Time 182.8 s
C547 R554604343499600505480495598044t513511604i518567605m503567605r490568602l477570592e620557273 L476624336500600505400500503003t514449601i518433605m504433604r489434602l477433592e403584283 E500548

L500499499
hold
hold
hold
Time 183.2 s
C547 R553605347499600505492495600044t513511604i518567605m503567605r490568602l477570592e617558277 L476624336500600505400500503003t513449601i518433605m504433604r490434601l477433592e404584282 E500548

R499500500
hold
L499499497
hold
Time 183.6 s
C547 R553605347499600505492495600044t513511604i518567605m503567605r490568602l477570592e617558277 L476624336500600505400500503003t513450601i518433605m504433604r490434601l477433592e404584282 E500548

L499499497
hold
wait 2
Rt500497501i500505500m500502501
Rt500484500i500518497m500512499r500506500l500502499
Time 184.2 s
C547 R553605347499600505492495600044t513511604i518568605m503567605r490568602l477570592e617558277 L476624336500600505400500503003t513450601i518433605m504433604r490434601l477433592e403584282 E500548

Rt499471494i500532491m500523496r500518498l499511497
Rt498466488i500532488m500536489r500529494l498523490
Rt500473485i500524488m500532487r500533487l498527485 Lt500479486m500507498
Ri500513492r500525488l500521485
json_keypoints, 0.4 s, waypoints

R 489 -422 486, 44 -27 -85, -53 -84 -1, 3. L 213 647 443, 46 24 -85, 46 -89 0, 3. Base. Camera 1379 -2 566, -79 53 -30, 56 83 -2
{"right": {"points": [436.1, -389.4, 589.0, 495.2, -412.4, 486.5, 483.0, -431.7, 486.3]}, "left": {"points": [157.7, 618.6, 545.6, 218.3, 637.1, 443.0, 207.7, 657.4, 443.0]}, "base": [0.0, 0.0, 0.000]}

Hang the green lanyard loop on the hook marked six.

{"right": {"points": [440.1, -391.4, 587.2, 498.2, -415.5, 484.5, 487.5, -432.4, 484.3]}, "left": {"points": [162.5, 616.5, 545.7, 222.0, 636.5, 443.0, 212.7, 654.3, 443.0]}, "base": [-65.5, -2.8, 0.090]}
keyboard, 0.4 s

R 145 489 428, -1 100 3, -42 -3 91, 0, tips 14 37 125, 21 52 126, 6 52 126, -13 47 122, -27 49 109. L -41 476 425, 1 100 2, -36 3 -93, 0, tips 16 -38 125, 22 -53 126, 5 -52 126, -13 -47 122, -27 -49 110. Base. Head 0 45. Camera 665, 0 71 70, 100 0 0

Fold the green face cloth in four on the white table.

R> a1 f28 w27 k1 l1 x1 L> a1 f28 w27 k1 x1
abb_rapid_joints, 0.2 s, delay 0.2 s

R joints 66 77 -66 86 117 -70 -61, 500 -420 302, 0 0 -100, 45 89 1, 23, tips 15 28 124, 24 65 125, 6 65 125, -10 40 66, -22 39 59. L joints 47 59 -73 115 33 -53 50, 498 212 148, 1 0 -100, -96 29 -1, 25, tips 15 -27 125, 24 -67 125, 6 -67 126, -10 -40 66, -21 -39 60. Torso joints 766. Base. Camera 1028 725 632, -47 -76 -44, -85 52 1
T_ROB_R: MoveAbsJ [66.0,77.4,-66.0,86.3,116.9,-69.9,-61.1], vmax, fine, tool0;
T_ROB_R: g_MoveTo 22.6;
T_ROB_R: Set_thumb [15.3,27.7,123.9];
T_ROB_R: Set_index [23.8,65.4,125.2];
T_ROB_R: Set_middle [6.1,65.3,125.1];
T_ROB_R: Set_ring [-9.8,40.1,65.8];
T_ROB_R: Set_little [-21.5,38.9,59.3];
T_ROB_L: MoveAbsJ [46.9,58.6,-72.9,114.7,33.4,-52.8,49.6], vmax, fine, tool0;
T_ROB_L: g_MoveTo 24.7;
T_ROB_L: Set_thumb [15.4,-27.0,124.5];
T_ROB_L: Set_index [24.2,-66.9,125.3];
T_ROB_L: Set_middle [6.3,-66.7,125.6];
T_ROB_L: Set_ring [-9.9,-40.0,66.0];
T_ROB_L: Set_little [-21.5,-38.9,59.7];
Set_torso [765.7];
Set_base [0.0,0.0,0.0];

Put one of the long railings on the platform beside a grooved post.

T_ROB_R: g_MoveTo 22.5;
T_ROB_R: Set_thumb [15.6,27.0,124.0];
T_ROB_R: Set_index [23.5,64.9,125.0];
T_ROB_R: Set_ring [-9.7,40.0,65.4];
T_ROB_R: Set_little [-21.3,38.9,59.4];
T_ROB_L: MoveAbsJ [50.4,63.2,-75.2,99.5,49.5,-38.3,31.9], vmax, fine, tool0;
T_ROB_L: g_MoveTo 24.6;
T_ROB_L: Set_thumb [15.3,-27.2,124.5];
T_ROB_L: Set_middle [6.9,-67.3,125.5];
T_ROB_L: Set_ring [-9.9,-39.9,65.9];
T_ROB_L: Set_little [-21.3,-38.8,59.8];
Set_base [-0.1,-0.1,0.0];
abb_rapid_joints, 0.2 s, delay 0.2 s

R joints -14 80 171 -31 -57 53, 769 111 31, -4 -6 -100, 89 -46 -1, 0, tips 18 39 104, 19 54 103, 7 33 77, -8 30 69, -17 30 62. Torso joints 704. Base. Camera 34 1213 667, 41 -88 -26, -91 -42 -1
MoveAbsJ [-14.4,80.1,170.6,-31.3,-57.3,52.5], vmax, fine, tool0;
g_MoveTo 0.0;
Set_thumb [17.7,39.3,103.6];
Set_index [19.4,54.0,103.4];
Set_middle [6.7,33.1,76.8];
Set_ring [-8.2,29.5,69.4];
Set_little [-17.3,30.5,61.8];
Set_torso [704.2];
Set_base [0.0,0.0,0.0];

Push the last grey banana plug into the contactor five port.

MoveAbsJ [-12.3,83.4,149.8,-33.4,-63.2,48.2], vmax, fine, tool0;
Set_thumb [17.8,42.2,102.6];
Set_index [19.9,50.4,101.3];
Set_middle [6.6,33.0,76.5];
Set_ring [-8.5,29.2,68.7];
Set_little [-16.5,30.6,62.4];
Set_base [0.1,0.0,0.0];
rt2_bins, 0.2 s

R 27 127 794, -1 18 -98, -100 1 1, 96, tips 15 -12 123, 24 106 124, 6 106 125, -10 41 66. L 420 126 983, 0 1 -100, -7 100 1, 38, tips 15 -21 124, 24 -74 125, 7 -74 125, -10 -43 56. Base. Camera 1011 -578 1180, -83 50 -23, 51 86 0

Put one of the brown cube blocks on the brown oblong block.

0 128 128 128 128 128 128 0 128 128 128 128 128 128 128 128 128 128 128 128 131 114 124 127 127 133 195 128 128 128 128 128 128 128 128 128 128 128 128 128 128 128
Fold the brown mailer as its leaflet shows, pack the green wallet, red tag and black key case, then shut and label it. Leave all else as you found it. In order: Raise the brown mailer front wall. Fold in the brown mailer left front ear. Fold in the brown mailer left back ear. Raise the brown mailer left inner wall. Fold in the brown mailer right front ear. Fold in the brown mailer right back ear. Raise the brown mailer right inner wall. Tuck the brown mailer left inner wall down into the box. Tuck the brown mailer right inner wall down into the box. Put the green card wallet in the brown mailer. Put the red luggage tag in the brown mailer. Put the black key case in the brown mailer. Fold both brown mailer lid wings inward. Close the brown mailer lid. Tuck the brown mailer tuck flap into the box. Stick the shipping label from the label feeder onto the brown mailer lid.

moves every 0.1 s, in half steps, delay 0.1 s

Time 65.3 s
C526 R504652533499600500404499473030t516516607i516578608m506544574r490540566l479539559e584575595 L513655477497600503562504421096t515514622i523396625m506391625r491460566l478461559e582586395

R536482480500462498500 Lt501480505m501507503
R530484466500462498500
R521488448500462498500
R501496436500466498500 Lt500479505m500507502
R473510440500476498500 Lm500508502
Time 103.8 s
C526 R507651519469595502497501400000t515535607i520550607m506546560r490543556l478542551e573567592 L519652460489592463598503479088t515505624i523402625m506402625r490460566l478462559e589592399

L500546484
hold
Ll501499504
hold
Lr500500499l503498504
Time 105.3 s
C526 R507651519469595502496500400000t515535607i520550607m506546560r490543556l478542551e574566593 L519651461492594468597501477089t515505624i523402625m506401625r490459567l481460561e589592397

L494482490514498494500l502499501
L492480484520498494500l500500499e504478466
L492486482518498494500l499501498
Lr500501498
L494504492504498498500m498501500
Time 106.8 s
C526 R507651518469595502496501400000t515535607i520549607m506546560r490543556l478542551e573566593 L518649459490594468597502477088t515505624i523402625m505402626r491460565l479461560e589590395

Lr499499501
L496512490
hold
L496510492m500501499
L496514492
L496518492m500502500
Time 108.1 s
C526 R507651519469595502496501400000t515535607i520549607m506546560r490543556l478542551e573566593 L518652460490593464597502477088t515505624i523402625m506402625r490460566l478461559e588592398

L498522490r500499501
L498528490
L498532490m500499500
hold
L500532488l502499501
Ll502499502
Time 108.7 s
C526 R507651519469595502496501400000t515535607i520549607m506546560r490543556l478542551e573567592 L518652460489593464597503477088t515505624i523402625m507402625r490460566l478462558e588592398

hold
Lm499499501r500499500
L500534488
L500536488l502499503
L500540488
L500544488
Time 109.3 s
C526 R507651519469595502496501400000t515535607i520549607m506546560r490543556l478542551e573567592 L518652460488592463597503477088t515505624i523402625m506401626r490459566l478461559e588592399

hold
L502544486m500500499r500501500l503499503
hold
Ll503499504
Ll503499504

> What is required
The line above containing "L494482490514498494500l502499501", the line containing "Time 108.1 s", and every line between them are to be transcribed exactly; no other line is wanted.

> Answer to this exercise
L494482490514498494500l502499501
L492480484520498494500l500500499e504478466
L492486482518498494500l499501498
Lr500501498
L494504492504498498500m498501500
Time 106.8 s
C526 R507651518469595502496501400000t515535607i520549607m506546560r490543556l478542551e573566593 L518649459490594468597502477088t515505624i523402625m505402626r491460565l479461560e589590395

Lr499499501
L496512490
hold
L496510492m500501499
L496514492
L496518492m500502500
Time 108.1 s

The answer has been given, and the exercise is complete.